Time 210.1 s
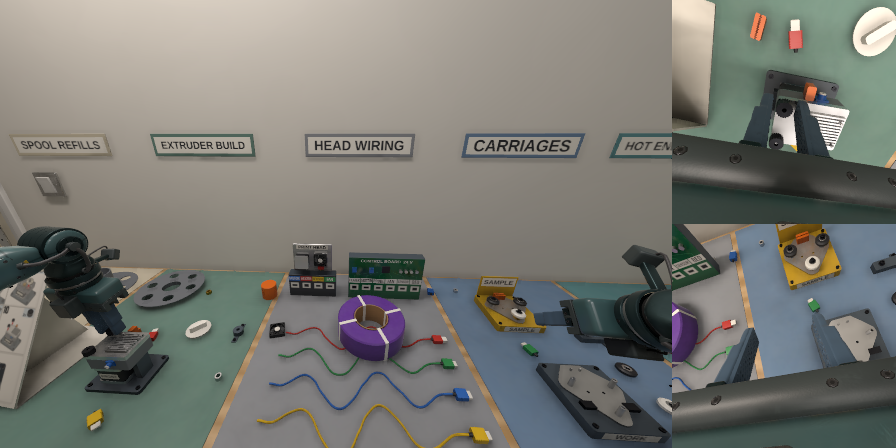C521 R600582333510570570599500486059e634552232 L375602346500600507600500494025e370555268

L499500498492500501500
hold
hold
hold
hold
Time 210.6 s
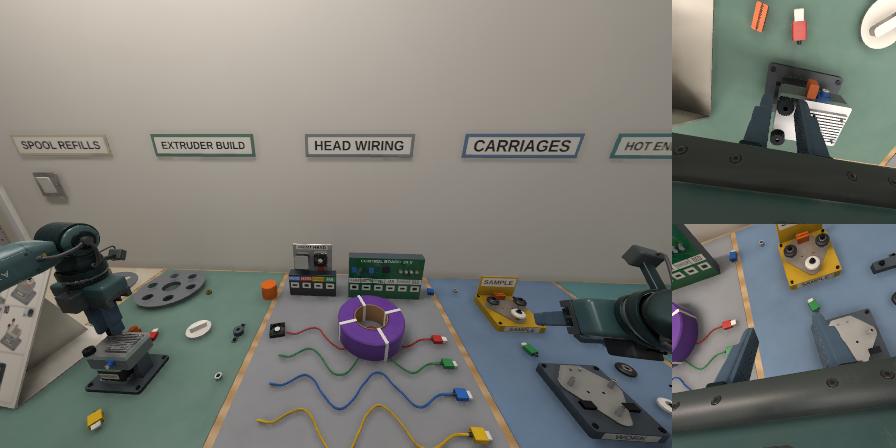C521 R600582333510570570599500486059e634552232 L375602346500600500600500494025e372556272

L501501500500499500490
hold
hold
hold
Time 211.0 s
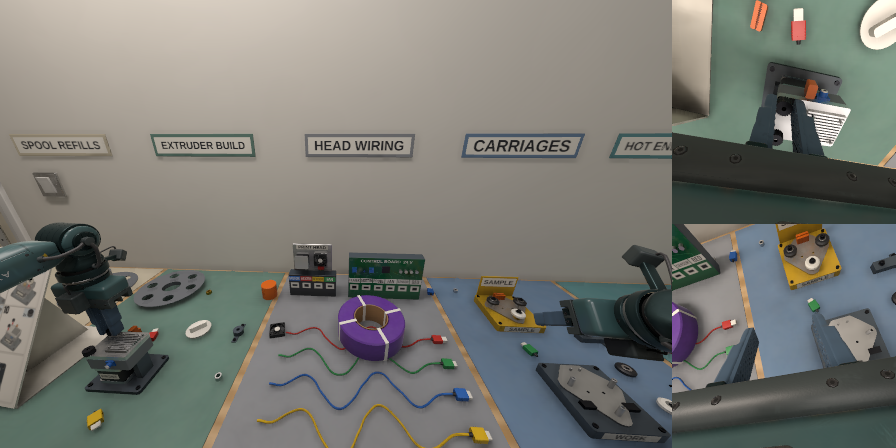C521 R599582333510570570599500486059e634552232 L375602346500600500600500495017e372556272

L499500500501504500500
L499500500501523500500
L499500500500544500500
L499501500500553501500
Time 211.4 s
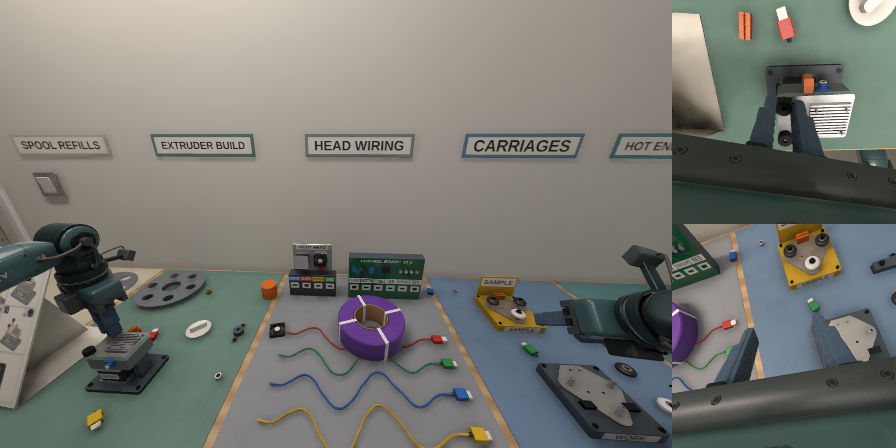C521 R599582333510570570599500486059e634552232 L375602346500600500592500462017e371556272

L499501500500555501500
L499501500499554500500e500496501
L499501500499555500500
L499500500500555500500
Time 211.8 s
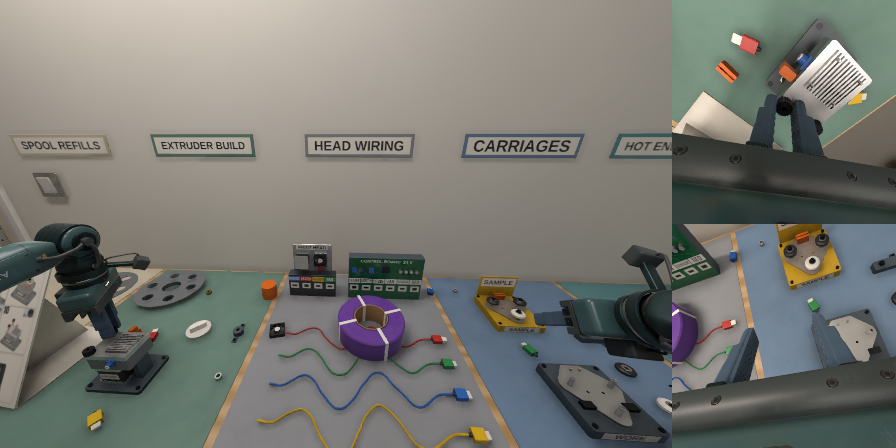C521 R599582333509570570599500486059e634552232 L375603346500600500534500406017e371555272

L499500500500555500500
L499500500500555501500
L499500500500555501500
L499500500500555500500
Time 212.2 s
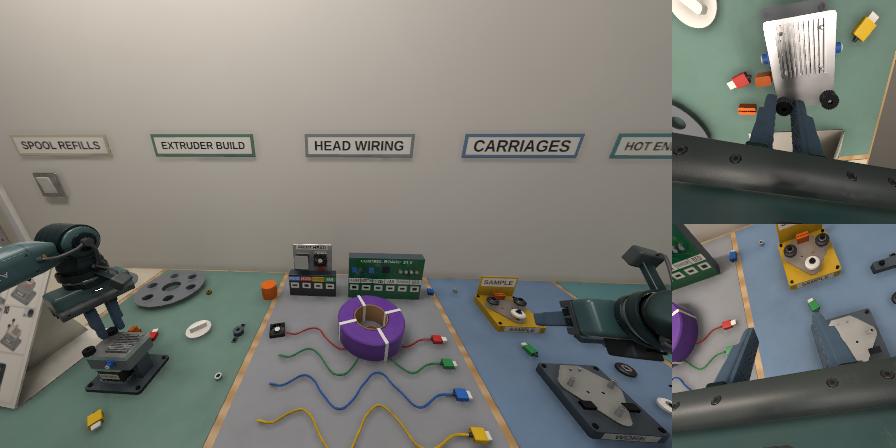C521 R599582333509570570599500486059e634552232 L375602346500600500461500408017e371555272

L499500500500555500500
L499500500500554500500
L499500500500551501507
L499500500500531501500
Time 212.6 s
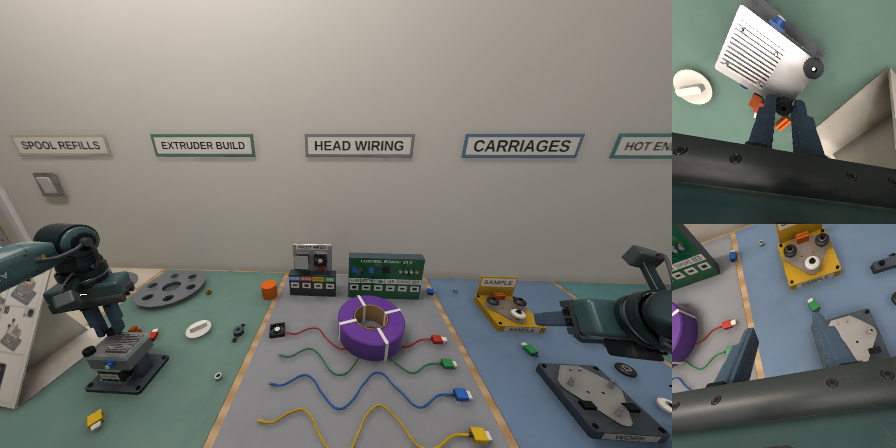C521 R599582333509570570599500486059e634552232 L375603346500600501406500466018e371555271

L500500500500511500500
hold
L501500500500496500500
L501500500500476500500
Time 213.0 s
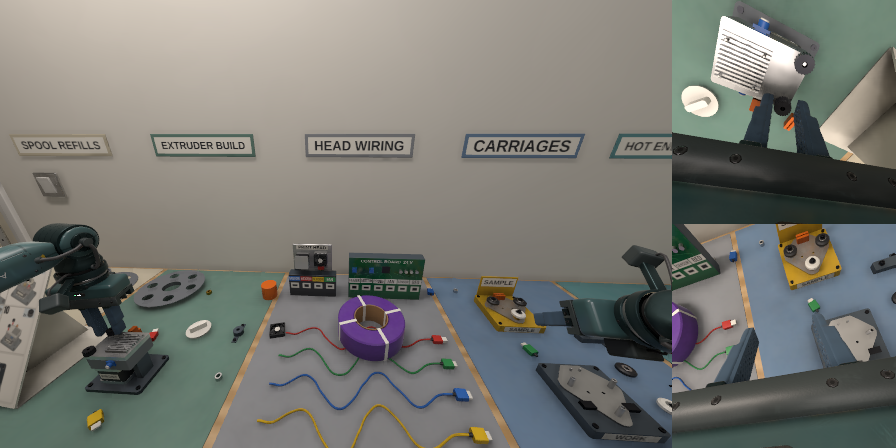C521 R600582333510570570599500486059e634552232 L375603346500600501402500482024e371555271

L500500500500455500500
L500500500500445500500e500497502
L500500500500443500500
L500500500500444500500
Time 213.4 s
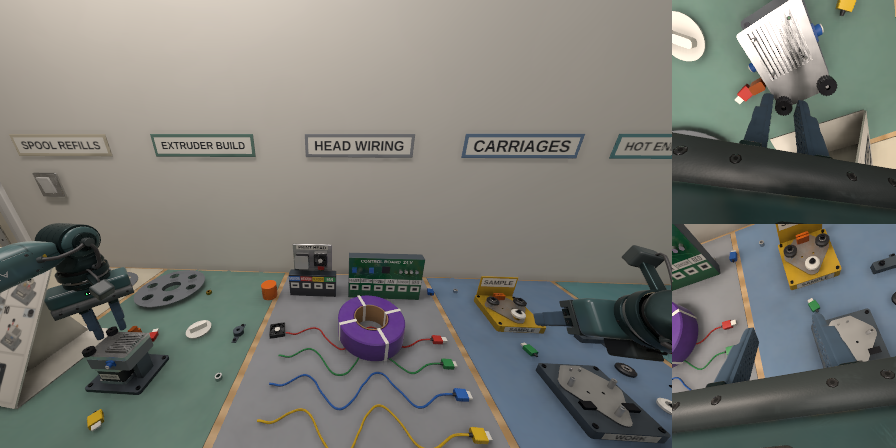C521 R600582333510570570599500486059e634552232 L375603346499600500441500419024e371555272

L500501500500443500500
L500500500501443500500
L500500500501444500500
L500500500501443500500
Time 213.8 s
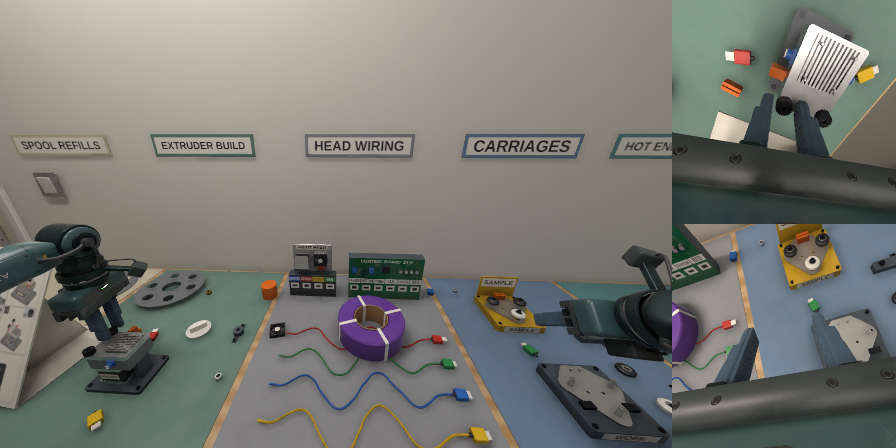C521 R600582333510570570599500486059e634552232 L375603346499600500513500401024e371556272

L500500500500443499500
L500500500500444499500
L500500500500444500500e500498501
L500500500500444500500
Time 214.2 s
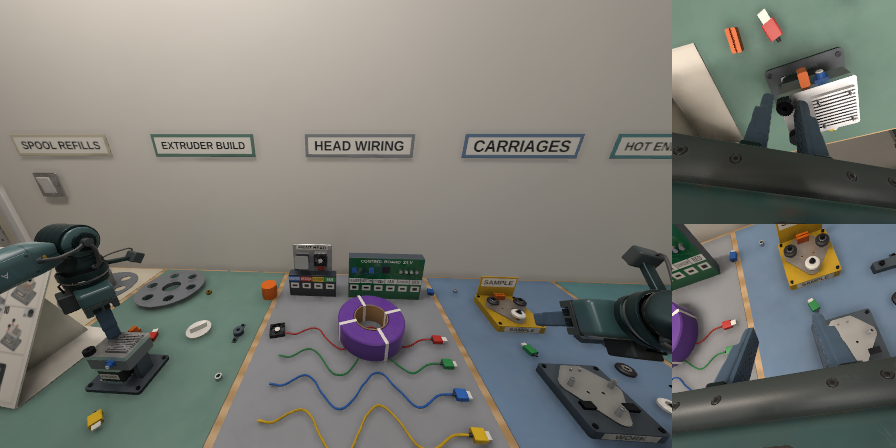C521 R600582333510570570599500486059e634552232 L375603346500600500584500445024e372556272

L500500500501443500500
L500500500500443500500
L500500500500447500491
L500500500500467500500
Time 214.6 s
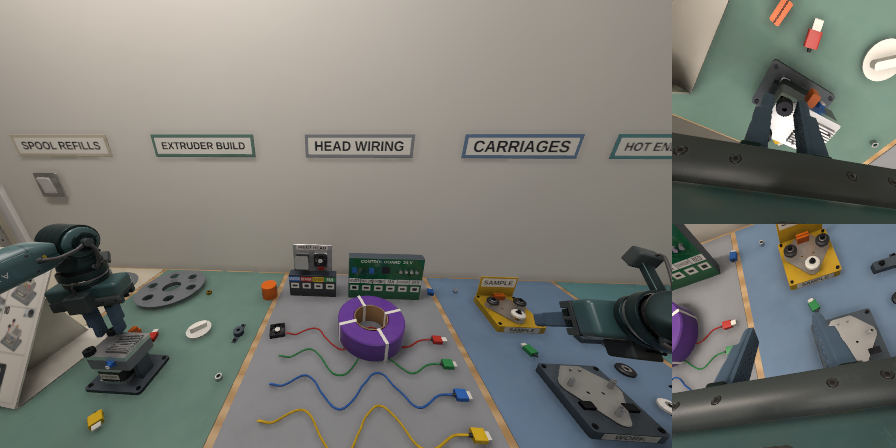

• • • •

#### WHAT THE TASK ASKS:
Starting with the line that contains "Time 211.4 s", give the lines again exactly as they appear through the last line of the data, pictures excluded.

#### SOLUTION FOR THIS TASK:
Time 211.4 s
C521 R599582333510570570599500486059e634552232 L375602346500600500592500462017e371556272

L499501500500555501500
L499501500499554500500e500496501
L499501500499555500500
L499500500500555500500
Time 211.8 s
C521 R599582333509570570599500486059e634552232 L375603346500600500534500406017e371555272

L499500500500555500500
L499500500500555501500
L499500500500555501500
L499500500500555500500
Time 212.2 s
C521 R599582333509570570599500486059e634552232 L375602346500600500461500408017e371555272

L499500500500555500500
L499500500500554500500
L499500500500551501507
L499500500500531501500
Time 212.6 s
C521 R599582333509570570599500486059e634552232 L375603346500600501406500466018e371555271

L500500500500511500500
hold
L501500500500496500500
L501500500500476500500
Time 213.0 s
C521 R600582333510570570599500486059e634552232 L375603346500600501402500482024e371555271

L500500500500455500500
L500500500500445500500e500497502
L500500500500443500500
L500500500500444500500
Time 213.4 s
C521 R600582333510570570599500486059e634552232 L375603346499600500441500419024e371555272

L500501500500443500500
L500500500501443500500
L500500500501444500500
L500500500501443500500
Time 213.8 s
C521 R600582333510570570599500486059e634552232 L375603346499600500513500401024e371556272

L500500500500443499500
L500500500500444499500
L500500500500444500500e500498501
L500500500500444500500
Time 214.2 s
C521 R600582333510570570599500486059e634552232 L375603346500600500584500445024e372556272

L500500500501443500500
L500500500500443500500
L500500500500447500491
L500500500500467500500
Time 214.6 s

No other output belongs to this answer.